MUSTE: Multimodal semantic text editing
Peter Ljunglöf
University of Gothenburg
Over the last 10–20 years several different modes of human computer interaction have emerged, such as speech recognition, touch screens and eye tracking. During the same time the amount of text interactions has increase enormously over the years – e.g., over 50 billion text messages are sent every day, only counting SMS and chat clients. But the full potential of the new modalities remains largely unexploited – text authoring is viewed conceptually as an incremental left-to-right process, where a text is authored by adding new words at the end. This view has some problems, especially when it comes to new modalities such as touch screens:
- A virtual touch-screen keyboard is cognitively demanding, since the user cannot get haptic feedback but instead have to constantly look at the virtual keys.

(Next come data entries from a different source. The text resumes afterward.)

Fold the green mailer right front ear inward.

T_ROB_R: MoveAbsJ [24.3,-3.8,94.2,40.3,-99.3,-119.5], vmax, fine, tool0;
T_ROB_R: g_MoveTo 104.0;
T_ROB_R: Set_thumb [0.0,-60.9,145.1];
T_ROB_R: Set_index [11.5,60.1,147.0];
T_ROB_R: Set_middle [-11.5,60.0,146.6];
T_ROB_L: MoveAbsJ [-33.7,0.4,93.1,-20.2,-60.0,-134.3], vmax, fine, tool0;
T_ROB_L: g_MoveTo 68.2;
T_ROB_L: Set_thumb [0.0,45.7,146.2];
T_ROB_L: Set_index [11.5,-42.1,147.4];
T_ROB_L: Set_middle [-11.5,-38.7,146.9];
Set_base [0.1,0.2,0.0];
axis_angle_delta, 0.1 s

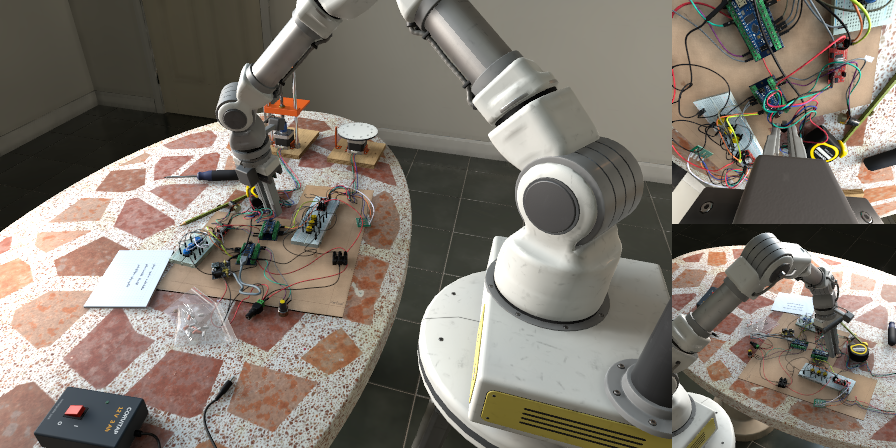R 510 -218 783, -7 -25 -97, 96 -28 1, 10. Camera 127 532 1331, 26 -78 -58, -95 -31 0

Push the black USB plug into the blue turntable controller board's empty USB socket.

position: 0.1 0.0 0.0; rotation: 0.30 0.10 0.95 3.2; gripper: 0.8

- Letter-by-letter text authoring is by itself demanding for cognitively disabled users, since it requires so many interactions with the device.
- The incremental view focuses on how to enter new text, and does not give much help when it comes to editing existing text.
The basic problem that we want to solve in this project is how to reduce the cognitive load when authoring and editing text on devices with non-traditional input modalities. Our approach is that the user should be able to modify any word or phrase in the text at any time, and the system should be helpful and suggest good alternative formulations.
MUSTE is a 5-year research project financed by Vetenskapsrådet (Swedish research council), running in the years 2015–2019, and led by Peter Ljunglöf.